By carefully examining the efforts of this large network
of farmers (around 1000), the New Farm.org editors hope to
paint a portrait over time of how small-scale organic farmers,
motivated more by spiritual values than by profit, have struggled
and survived in a heavily urban culture fed by a conventional
system of agriculture that is awash in pesticides. We believe
that we’ll be able to draw out valuable lessons and
insights for farmers around the world struggling with similar
issues.
Shumei members usually attend a local center for healing
prayer, social fellowship and teaching that includes the tenets
of Natural Agriculture. A renewed emphasis in 1992 to apply
this part of the group’s philosophy spurred many new
farm efforts.

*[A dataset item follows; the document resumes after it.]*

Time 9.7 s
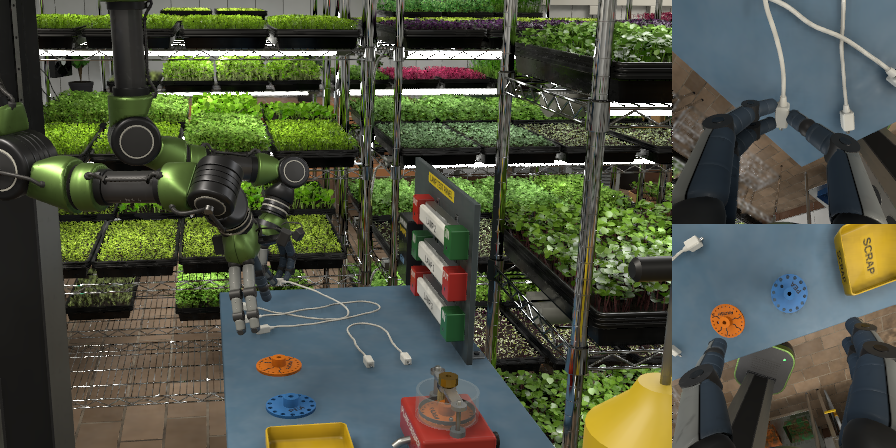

The farmers we met all began within this period,
and experienced similar things:
- strong early skepticism from family and neighboring conventional
farmers that they could produce crops without chemicals.

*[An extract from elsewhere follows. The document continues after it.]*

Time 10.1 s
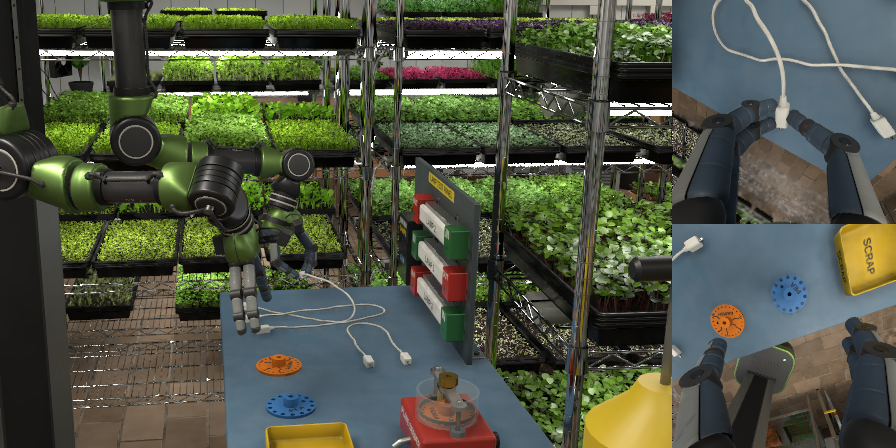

- gradual improvement – not without set-backs -- of
growing skills, field conditions, and food quality;
- eventual excess production.
- development -- sooner or later -- of consumer support
from within the farmer’s local Shumei center.
The farmers also shared the same feelings that kept them
going: they had a growing sense of reverence for their soil
and the natural cycles they observed. They had a deepening
conviction that they were on the right track despite their
production and marketing difficulties. Their families and
their neighbors came to recognize that their non-conventional
approach was working for the crops that they selected to grow.
(Natural Agriculture rice has won national taste contests.
Its more spacious plant arrangement can produce sturdier,
easier-to-harvest plants than neighboring conventional rice.)
At our meetings in the Gunma, Saitama and Chiba prefectures
(provinces) we listened to personal stories from many people.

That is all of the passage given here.